Days after the meeting with the pediatrician, Taje was taken into surgery at Joe DiMaggio Children’s Hospital. Her parents had been doing their best to put on reassuring faces in front of her but now, as their daughter was rolled away and into brain surgery, Kim broke down. Taje told her mom to relax, that she’d be fine.
The surgery took almost three hours. Taje suffered another stroke because of all the pressure being released, but she came through that. Surgeons removed the cyst, inserted plates and screws and, when they checked in after the surgery, were amazed. There was no swelling or bruising. A doctor described it to the Warricks as miraculous. She was allowed to go home.
Then came a month of bed rest – tough for a kid as active as Taje. Then a follow-up MRI. This time, MRI results turned up something startling in a good way: Taje’s brain was reforming into its previous shape. That hadn’t been expected. Kim had another question: When can she ride?
Let her now, said the doctor.
Back in the Ring
Colleges offer equestrian scholarships, and this is a subject Taje can tell you all about. Now a 15-year-old freshman at American Heritage-Delray, she gets out of school every day at 1 so she can head back to Broward and ride. The early dismissal isn’t uncommon; the school has an equestrian program, and a number of riders tweak their schedules to allow for their sport’s hectic timetable. She says it gives her a chance to do some homework before she rides, although there’s often more work to be done in the evening as well.
Her move from jumping to equitation had a lot to do with the fact that it’s the discipline college teams compete in. It’s an NCAA-sanctioned sport, which means there are scholarships. Schools around the country have teams, but the sport’s powerhouses tend to congregate in the Southeast and Texas. College equitation is largely dominated by schools such as Auburn, Baylor, South Carolina and the one Taje has her eye on, Texas A&M.

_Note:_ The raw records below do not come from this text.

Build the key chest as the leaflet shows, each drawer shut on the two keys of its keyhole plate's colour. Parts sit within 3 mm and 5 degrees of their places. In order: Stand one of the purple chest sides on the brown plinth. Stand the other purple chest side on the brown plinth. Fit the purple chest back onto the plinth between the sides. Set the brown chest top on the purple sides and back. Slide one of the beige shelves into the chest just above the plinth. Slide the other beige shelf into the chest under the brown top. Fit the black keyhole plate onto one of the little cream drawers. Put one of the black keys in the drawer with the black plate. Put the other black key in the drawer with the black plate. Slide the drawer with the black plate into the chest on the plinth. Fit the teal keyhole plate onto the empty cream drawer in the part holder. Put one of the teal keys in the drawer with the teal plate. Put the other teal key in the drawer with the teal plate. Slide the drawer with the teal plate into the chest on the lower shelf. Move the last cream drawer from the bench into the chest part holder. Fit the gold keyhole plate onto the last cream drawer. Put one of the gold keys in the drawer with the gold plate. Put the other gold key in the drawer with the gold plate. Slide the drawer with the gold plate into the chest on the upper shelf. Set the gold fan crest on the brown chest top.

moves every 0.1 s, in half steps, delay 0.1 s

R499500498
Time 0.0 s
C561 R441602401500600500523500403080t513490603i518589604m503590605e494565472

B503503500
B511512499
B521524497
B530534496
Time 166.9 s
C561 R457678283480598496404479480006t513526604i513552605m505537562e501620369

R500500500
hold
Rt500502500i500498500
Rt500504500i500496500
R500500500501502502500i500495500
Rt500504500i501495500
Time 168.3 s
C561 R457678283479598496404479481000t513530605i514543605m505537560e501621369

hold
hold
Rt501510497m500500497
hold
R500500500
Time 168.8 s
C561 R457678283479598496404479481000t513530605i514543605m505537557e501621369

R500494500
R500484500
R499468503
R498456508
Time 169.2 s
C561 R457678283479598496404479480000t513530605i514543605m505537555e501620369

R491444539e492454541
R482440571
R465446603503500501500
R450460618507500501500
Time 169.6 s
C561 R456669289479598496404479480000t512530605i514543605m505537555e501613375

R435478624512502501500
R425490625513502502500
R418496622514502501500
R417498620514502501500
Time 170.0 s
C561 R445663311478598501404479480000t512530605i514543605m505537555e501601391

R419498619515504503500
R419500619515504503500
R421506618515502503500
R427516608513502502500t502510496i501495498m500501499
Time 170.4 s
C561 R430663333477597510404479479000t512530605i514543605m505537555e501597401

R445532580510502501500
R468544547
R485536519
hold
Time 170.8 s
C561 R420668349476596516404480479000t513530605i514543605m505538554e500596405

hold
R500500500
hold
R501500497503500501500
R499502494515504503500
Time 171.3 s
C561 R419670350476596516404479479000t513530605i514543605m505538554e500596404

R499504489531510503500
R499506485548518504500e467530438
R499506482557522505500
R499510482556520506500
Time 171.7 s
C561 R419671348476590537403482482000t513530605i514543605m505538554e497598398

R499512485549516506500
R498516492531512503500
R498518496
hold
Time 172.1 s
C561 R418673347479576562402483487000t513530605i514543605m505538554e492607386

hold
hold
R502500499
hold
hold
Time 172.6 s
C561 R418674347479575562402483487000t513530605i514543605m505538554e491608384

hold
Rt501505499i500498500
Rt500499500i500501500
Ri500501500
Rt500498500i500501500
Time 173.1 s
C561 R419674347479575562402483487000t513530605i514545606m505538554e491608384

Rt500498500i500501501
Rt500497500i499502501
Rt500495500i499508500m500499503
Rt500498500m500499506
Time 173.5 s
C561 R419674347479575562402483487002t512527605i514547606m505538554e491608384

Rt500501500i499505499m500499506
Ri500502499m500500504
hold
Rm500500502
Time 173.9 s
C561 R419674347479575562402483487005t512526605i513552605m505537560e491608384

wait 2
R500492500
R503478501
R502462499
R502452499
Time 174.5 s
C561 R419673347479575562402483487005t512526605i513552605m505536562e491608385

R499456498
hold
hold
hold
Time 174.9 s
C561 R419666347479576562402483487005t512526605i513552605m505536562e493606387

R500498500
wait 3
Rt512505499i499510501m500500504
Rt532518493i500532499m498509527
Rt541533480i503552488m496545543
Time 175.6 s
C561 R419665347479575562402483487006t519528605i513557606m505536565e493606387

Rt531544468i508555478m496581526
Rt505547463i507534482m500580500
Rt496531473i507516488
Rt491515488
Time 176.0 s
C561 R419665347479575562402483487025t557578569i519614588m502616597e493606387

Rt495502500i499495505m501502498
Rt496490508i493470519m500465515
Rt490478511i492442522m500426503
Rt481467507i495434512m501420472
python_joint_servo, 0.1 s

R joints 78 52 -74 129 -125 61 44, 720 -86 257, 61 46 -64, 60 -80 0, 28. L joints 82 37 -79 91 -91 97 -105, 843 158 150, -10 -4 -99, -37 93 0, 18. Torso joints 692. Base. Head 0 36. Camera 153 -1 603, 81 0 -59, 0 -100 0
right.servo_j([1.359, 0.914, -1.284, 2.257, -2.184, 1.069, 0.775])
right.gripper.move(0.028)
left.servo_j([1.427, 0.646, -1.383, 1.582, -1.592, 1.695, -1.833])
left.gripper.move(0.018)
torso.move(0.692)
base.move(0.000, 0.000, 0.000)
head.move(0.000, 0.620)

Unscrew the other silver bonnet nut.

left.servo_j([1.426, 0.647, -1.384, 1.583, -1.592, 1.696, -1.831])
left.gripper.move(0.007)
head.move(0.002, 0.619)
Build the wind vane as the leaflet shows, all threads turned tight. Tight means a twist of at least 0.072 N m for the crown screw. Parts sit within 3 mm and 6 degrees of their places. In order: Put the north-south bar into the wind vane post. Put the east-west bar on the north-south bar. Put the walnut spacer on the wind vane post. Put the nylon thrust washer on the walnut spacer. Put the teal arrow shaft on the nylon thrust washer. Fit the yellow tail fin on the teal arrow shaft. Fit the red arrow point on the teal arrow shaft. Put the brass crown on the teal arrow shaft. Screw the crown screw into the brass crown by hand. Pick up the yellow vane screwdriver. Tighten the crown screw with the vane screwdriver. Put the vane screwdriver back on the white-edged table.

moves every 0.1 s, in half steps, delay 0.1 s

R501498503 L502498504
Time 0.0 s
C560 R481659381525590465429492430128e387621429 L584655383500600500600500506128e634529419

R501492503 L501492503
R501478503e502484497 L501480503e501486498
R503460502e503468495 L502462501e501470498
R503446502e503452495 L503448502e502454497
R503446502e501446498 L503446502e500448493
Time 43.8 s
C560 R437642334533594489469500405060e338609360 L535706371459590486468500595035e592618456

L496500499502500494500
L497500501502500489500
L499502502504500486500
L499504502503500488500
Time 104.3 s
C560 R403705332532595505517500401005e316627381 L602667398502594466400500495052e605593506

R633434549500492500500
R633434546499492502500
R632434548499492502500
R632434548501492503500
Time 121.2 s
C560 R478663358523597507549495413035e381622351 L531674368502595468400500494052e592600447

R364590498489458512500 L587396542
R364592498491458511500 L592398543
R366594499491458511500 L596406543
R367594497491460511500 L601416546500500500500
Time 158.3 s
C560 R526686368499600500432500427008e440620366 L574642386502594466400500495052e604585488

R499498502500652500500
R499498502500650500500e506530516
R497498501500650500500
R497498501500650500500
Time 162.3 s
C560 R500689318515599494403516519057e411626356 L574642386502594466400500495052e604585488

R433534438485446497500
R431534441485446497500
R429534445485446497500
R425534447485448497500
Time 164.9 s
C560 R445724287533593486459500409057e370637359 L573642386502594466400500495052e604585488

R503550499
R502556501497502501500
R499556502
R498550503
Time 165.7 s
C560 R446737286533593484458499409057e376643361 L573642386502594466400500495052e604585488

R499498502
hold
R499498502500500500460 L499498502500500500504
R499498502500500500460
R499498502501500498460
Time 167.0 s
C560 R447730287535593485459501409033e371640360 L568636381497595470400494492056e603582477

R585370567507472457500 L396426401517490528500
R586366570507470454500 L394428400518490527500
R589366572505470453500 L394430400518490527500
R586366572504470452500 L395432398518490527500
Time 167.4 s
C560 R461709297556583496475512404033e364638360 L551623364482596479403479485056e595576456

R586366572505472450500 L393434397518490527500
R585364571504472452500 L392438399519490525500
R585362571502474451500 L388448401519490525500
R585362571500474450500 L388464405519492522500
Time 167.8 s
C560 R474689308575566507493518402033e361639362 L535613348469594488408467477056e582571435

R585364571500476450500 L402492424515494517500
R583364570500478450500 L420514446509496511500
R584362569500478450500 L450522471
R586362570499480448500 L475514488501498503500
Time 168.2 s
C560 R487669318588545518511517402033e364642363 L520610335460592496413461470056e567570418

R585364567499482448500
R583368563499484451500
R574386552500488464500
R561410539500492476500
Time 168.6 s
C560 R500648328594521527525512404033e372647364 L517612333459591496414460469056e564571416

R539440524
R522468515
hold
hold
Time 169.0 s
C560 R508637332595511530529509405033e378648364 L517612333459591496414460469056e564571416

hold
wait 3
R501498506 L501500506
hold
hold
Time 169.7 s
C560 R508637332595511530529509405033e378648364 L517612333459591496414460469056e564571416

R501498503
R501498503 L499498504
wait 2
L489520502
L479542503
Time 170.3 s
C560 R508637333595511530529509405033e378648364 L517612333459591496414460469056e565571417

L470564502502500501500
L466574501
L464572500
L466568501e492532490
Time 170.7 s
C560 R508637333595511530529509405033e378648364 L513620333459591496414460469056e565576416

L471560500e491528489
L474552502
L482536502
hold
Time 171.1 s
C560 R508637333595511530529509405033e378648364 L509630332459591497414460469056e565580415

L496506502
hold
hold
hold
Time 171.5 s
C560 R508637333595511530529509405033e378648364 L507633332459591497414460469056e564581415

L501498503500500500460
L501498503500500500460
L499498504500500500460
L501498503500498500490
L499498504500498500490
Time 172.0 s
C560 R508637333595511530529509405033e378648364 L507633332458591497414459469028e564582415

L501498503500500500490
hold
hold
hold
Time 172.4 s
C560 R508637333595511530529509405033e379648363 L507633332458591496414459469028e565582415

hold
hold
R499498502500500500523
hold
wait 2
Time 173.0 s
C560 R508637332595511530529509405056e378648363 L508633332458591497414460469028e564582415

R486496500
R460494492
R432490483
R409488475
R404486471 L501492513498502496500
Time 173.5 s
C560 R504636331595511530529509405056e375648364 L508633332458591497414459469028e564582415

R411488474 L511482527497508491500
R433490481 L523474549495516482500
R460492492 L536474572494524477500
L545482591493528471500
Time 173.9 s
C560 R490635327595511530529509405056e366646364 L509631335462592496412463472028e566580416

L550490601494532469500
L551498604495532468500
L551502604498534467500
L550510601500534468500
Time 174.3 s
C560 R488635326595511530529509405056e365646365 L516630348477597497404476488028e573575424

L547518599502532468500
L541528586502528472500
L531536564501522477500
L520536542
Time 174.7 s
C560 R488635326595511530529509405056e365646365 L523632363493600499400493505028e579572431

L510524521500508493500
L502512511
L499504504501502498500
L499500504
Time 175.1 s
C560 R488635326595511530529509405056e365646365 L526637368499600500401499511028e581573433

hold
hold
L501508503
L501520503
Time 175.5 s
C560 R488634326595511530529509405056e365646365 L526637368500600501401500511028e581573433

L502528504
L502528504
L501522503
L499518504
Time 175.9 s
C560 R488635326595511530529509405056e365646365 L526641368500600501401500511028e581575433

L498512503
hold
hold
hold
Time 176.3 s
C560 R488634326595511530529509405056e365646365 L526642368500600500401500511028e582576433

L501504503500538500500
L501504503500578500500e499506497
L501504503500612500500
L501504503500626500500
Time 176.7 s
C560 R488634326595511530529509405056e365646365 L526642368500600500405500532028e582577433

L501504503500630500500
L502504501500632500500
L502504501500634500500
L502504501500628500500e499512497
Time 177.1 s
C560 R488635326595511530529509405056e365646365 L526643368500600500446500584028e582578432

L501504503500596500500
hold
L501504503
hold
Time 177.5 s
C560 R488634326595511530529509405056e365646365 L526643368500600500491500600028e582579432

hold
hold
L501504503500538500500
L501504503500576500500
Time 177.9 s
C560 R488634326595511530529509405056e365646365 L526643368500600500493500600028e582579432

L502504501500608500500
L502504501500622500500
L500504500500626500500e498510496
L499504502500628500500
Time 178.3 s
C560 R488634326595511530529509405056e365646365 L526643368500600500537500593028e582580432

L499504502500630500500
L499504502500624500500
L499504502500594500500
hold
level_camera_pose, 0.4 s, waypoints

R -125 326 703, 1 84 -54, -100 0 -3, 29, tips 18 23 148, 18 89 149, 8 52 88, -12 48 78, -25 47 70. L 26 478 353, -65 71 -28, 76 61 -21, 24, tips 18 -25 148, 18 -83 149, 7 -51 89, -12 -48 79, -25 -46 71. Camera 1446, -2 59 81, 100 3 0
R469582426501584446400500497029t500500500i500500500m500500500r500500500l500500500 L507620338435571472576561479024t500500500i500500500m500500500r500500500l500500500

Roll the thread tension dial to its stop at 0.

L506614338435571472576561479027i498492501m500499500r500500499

“I think the focus moving forward is the focus for her to potentially get a scholarship,” Tiffany Morrissey says. “It is a serious commitment. She would definitely be a candidate, for sure.”
The prospect of competing in college is exciting for Taje, but that’s not all she considers when she thinks about college.
“I’m thinking towards the medical field and being some sort of doctor,” she says. “I see how the doctors helped me. They helped me so much, and I just want to help others.”
For an adult, six years isn’t a massive amount of time. For a teenager, it’s a universe. Today, Taje is one of her sport’s elite teenage competitors, chasing the next goal in a sport where she’s conquered everything she’s tried so far. But it wasn’t too long ago when she was a kid trying to conquer something entirely different.
When she got the post-surgery all-clear, her parents and coaches were careful. She built up strength in the family swimming pool. When she first got back on a horse, it was just to ride – no jumping or serious training. But as her strength returned and the doctors found that yes, her recovery really was going this well, she began competitive training again. Today she has clear memories of her first post-surgery competition.
At that time she still rode ponies and she had one, Happy Feet, whom she trusted. But she still felt a new kind of jitters before she went into the ring that first time after surgery. “I was very nervous before I walked in,” she says. “But then I walked in and I wasn’t nervous anymore. I just knew I had to ride.”